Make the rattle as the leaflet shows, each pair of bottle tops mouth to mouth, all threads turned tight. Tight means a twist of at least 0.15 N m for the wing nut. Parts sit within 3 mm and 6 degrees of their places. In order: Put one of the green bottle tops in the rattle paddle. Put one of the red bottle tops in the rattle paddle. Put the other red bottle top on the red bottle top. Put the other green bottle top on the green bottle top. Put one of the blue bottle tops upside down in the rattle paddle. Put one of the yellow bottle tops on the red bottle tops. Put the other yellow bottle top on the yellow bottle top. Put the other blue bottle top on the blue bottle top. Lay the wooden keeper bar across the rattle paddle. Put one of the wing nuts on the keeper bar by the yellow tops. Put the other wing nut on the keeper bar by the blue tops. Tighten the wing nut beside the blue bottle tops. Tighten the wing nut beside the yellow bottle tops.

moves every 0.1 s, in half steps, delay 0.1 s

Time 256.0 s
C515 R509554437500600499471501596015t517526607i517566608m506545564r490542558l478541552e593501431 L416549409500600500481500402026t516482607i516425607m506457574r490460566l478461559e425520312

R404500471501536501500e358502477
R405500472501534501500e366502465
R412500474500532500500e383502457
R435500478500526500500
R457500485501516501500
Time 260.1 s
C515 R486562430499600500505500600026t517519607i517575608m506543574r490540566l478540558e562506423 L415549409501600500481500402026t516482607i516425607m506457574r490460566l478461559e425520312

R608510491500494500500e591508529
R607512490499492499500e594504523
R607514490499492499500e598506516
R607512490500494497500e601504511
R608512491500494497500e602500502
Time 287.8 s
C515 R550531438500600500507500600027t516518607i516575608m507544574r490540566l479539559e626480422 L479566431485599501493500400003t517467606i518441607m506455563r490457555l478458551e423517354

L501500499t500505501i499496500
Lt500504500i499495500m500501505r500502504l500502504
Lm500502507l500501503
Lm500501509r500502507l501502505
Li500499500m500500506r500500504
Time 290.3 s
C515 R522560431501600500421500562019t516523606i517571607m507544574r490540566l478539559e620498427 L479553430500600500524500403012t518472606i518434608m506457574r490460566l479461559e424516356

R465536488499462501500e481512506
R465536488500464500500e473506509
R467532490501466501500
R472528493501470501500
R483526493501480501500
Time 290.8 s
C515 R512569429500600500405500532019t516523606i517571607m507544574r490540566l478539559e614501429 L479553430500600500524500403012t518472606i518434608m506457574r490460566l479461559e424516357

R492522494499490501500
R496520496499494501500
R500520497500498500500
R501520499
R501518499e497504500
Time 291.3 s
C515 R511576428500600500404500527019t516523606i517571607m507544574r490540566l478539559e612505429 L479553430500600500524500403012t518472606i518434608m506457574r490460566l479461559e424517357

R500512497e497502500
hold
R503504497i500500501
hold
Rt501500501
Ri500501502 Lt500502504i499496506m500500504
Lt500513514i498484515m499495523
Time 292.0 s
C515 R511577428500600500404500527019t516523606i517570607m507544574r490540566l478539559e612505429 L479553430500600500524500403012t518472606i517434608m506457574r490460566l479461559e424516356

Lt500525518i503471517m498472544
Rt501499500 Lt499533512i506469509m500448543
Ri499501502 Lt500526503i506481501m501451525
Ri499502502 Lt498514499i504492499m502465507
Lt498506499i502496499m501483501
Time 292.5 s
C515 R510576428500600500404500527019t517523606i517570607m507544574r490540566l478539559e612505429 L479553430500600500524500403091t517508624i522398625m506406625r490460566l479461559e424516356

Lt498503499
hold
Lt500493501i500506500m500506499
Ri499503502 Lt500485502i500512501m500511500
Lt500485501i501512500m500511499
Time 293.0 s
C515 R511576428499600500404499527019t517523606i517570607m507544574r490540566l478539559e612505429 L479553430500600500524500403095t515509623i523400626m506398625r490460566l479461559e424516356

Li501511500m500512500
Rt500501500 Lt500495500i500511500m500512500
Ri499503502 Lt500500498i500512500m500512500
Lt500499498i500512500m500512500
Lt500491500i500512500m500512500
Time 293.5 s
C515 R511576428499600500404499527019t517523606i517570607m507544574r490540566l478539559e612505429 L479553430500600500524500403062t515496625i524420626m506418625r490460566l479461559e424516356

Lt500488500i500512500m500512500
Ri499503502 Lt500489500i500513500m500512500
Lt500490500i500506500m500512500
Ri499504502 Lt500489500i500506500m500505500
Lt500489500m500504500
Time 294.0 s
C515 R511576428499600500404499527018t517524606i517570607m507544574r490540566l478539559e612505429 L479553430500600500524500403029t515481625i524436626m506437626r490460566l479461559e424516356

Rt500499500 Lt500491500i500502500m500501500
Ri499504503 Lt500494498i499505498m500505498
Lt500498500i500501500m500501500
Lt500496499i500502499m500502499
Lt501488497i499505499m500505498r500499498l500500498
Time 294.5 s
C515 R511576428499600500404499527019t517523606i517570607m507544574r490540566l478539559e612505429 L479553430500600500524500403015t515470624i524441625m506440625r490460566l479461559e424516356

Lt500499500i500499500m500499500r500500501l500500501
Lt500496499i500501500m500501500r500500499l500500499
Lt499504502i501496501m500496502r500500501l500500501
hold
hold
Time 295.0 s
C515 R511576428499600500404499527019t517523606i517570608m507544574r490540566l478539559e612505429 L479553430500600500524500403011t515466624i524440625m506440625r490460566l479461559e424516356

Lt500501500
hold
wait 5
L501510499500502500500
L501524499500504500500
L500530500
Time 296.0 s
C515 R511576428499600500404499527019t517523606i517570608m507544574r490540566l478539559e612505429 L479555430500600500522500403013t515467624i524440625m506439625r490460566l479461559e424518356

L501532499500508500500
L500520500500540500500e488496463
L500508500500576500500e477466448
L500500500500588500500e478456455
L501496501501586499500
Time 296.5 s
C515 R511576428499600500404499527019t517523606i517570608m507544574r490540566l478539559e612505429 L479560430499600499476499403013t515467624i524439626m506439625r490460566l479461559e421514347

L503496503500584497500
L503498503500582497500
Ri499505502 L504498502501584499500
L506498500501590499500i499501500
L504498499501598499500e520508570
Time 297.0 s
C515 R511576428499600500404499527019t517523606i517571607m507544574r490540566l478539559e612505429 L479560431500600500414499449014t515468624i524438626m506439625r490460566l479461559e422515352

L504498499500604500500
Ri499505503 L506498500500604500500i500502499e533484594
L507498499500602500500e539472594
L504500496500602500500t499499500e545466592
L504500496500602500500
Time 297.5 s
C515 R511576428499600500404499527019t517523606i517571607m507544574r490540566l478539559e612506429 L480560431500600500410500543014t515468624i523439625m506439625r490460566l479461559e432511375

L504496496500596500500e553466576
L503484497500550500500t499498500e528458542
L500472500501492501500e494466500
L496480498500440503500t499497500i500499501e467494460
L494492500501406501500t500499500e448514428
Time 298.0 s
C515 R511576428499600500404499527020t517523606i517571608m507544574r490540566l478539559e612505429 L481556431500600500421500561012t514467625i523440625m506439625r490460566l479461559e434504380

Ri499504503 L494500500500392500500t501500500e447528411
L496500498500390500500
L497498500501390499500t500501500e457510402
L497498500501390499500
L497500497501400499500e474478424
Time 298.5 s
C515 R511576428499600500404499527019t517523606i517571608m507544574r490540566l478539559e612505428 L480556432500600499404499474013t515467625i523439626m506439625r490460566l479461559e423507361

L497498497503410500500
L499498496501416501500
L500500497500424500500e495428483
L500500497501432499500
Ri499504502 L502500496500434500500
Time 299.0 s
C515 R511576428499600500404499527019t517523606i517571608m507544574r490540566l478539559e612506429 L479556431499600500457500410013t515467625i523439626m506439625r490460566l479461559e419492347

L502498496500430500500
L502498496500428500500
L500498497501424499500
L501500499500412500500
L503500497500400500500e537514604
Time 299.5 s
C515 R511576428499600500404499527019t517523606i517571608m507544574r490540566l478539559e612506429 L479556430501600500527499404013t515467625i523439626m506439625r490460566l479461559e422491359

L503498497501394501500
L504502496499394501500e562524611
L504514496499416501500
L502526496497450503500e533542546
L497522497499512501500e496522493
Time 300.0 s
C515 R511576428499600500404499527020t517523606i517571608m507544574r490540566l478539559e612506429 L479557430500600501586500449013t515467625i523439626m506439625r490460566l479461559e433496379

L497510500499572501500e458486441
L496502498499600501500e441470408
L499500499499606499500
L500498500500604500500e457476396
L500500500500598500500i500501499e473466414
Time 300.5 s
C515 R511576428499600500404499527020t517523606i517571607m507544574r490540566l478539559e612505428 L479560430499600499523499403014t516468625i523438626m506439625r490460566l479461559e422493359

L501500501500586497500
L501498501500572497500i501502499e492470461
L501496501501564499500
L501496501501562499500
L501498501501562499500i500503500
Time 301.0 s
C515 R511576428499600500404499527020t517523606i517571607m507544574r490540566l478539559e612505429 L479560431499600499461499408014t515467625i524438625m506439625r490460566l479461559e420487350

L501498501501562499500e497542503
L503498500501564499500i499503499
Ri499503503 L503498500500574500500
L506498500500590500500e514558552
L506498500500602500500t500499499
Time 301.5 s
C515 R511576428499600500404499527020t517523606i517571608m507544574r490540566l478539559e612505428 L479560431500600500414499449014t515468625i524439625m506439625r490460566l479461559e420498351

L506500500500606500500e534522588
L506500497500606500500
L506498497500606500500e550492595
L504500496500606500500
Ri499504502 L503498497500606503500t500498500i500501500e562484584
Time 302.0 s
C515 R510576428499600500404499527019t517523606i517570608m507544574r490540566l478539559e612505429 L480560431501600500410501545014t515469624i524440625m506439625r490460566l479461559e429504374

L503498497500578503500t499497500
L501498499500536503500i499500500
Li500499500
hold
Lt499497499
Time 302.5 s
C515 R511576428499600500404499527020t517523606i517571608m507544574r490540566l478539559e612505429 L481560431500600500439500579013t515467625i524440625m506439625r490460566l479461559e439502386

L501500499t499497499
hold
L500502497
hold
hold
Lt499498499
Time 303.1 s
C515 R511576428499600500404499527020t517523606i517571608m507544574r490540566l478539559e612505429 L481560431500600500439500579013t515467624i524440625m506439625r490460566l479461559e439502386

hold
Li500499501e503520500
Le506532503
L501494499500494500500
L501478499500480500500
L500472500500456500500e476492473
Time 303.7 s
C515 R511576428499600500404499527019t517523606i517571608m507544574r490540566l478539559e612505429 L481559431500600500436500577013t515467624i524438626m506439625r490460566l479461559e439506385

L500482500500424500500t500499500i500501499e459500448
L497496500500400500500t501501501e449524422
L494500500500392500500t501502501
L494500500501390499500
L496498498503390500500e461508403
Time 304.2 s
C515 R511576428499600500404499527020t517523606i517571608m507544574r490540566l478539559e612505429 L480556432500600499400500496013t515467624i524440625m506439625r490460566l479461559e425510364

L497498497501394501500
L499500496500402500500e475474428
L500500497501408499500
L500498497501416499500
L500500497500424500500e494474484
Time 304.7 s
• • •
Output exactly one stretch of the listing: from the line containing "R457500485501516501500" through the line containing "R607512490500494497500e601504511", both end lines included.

R457500485501516501500
Time 260.1 s
C515 R486562430499600500505500600026t517519607i517575608m506543574r490540566l478540558e562506423 L415549409501600500481500402026t516482607i516425607m506457574r490460566l478461559e425520312

R608510491500494500500e591508529
R607512490499492499500e594504523
R607514490499492499500e598506516
R607512490500494497500e601504511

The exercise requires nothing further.